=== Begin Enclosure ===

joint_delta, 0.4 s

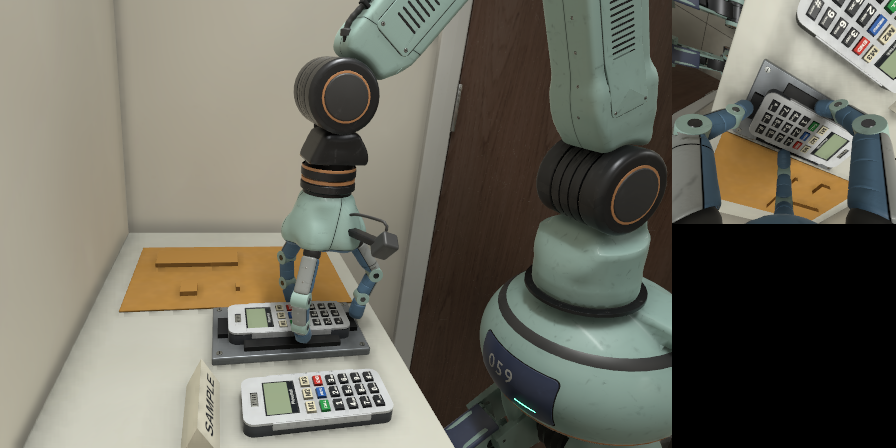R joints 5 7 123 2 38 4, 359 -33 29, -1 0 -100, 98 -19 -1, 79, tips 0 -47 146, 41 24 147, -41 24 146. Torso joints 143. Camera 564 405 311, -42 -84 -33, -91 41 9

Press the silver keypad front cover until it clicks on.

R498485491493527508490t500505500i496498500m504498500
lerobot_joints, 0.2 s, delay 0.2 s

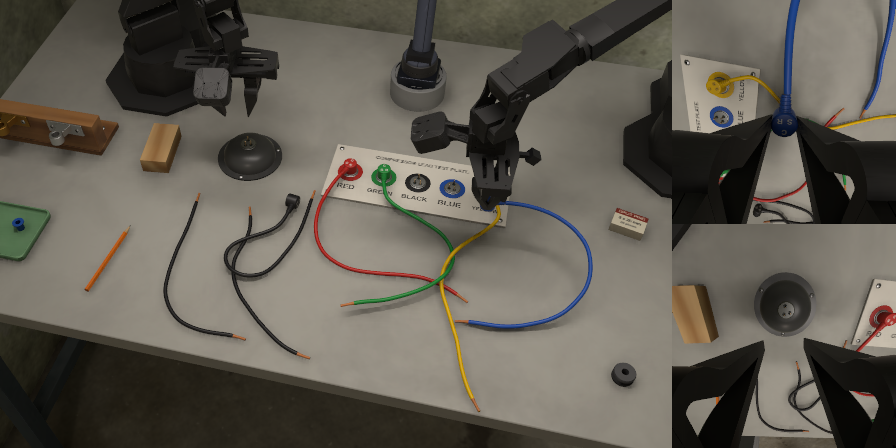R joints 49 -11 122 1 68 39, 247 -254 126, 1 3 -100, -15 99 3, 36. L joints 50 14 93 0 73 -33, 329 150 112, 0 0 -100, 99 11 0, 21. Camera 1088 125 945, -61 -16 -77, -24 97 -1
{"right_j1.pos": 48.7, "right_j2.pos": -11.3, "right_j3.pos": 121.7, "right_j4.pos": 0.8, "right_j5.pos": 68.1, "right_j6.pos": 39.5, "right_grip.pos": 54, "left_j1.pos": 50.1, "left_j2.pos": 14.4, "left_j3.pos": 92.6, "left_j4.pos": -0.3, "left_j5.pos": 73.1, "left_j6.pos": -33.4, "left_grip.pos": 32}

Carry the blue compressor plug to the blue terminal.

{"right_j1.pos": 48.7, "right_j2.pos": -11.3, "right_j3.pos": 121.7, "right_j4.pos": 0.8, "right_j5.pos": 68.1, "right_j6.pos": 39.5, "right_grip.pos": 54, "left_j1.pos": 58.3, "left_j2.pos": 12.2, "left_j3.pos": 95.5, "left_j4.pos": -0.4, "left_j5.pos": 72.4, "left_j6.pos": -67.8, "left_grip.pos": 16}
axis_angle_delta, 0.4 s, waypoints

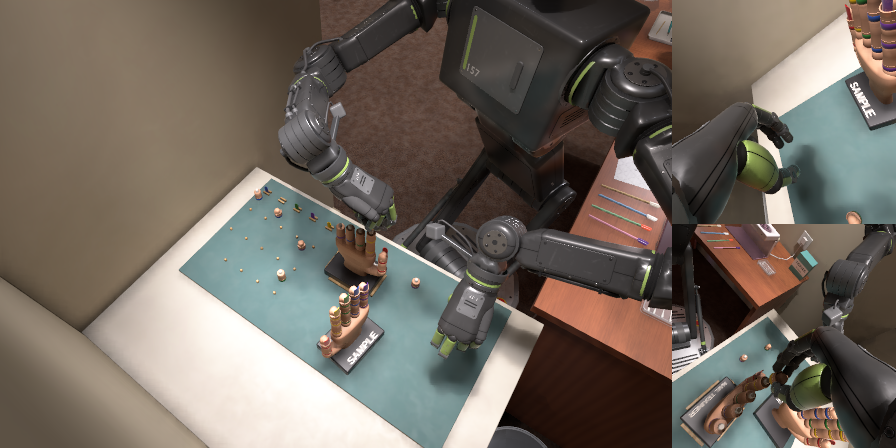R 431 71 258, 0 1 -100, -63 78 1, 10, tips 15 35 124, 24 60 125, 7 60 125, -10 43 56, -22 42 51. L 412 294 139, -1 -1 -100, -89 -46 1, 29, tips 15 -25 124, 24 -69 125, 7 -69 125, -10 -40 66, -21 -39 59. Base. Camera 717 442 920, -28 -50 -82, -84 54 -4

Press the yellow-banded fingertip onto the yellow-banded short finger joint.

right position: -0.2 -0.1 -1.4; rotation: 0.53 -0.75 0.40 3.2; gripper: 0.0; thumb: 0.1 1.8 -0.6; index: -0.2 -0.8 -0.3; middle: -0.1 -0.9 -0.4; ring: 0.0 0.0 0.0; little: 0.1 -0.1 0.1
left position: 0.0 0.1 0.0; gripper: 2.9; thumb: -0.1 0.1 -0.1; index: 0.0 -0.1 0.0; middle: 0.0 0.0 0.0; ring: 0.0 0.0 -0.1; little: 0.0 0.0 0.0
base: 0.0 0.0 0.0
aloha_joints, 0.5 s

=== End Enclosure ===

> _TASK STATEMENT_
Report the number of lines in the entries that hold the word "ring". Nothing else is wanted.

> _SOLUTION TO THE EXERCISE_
2